Fake fish fool fowl feeding on amphibians

Blenny
Many species of blenny spend periods of time out of water.
Credit: Getty Images

Taking the phrase “fish out of water” to new heights, research published in The American Naturalist has shown that amphibious blenny fish are literally leaping out of the ocean and on to dry land in order to escape predators.

Blennies, like their distant cousins the mudskippers, are well known as fish that can survive for considerable periods on land, but until now there had been little investigation into why they leave the water.

Observing the behaviour of three species of blenny, all from the sub-family Blennioidei and found on Rarotonga in the Cook Islands, a team of researchers from the University of New South Wales in Australia was the first to examine the question.

The team discovered that the fish move up and down the shoreline to stay out of reach of predatory fish that move with the tide. The researchers had noticed that some species of blenny emerged from the water to spend various amounts of time in rock pools and exposed rocks.
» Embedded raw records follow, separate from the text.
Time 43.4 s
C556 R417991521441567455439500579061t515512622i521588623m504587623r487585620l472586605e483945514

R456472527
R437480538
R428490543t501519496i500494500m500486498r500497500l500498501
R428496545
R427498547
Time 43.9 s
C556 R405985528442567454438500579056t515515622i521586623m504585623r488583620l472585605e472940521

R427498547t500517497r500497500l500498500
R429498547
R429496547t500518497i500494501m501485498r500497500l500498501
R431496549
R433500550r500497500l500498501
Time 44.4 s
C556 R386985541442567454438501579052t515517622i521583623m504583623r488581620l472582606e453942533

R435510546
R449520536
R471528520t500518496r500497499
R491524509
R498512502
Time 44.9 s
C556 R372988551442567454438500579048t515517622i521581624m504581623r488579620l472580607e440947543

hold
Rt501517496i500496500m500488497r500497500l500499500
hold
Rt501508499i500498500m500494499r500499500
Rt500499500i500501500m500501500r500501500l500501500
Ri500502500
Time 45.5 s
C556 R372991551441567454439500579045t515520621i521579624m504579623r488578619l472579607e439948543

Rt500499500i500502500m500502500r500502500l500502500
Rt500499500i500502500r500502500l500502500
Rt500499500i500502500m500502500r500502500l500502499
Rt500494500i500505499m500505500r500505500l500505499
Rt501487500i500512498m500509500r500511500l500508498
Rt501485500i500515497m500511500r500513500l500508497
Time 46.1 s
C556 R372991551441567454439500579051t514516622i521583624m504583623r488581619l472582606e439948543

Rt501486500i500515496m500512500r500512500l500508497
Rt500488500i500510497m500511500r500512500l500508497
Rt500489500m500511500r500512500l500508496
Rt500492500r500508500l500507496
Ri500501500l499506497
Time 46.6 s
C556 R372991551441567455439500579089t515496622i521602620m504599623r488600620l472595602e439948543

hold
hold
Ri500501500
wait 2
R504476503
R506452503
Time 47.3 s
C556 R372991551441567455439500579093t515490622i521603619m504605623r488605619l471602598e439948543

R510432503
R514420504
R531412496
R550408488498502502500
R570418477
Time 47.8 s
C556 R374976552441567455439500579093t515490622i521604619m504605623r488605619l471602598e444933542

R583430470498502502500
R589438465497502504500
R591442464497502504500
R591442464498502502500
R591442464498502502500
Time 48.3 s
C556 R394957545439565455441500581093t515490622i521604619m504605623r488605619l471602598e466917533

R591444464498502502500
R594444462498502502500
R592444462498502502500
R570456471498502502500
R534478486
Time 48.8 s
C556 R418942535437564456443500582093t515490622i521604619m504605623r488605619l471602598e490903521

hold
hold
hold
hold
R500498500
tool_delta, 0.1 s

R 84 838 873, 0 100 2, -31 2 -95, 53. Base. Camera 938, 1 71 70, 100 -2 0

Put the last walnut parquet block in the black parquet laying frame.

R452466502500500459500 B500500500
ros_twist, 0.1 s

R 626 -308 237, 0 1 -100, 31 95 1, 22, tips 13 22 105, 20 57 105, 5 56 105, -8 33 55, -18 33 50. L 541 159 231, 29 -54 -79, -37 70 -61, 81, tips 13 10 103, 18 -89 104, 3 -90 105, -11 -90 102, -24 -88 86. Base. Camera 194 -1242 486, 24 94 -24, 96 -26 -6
“An escape from predation has been a classic hypothesis for why animals might move into a new environment, but our study is one of the first to actually confirm that this happens in nature,” explains lead author Terry Ord.

To test the hypothesis, the team conducted surveys of the number of blennies and their predators across both water and land, documenting any attacks that occurred.

They tallied up the number of blennies found in three environments: purely aquatic, intertidal, and terrestrial. They also recorded the numbers of birds found loitering around on land, because they comprised the principal non-aquatic predators.

In a novel move, the researchers fashioned fake blennies out of Plasticine, and then scattered them across the dry land and intertidal habitats. They then observed how often the birds struck the decoys.

The results? At low tide, most of the blennies positioned themselves in the intertidal zone while their aquatic predators were restricted to deeper waters. But as soon as high tide hit, the blennies moved onto dry land, indicating that they were actively avoiding areas of high predation risk.

Observing the fate of the fake blennies, the researchers noted that those in rock pools were attacked by birds more often than those on dry land.

The researchers note that the reverse sea change – from ocean to land – made by these fish to avoid water-bound predators might well be a way of understanding more generally how species evolve to colonise new environments in nature.

“The puzzle of why fish emerge onto land is effectively the same question of what motivates any organism to move into an environment starkly different from its ancestral condition,” they write.